This is the mail archive of the
gcc-patches@gcc.gnu.org
mailing list for the GCC project.
Re: Inline across -ffast-math boundary
- From: Richard Biener <rguenther at suse dot de>
- To: Jan Hubicka <hubicka at ucw dot cz>
- Cc: gcc-patches at gcc dot gnu dot org
- Date: Fri, 22 Apr 2016 10:00:49 +0200 (CEST)
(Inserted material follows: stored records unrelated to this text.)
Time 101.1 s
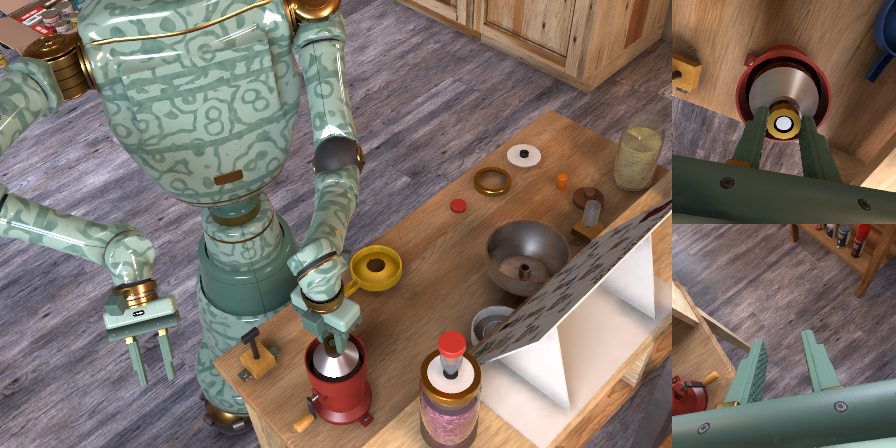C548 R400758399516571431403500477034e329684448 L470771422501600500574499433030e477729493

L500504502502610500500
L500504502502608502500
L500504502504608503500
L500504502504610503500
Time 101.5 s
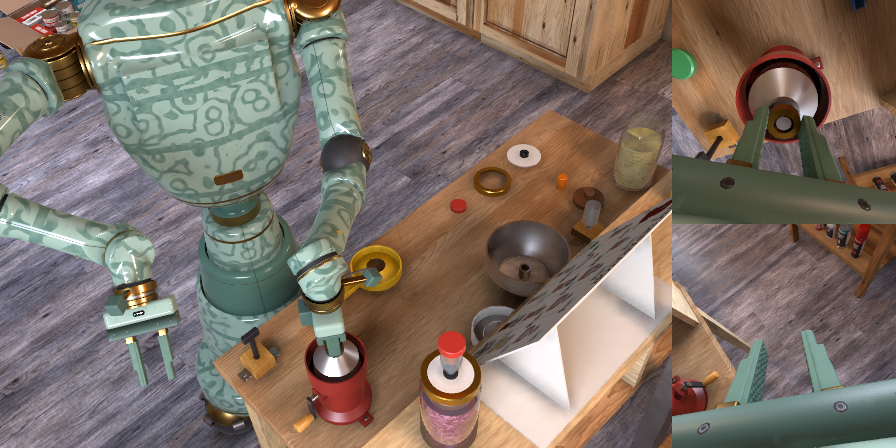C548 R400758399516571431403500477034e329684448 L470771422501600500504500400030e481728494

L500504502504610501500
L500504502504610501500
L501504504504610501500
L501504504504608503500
- Subject: Re: Inline across -ffast-math boundary
- Authentication-results: sourceware.org; auth=none
- References: <20160421114548 dot GA22377 at kam dot mff dot cuni dot cz>
On Thu, 21 Apr 2016, Jan Hubicka wrote:
> Hi,
> this patch implements the long promised logic to inline across -ffast-math
> boundary when eitehr caller or callee has no fp operations in it. This is
> needed to resolve code quality regression on Firefox with LTO where
> -O3/-O2/-Ofast flags are combined and we fail to inline a lot of comdats
> otherwise.
>
> Bootstrapped/regtested x86_64-linux. Ricahrd, I would like to know your opinion
> on fp_expression_p predicate - it is bit ugly but I do not know how to implement
> it better.
>
> We still won't inline -O1 code into -O2+ because flag_strict_overflow differs.
> I will implement similar logic for overflows incrementally. Similarly flag_errno_math
> can be handled better, but I am not sure it matters - I think wast majority of time
> users set errno_math in sync with other -ffast-math implied flags.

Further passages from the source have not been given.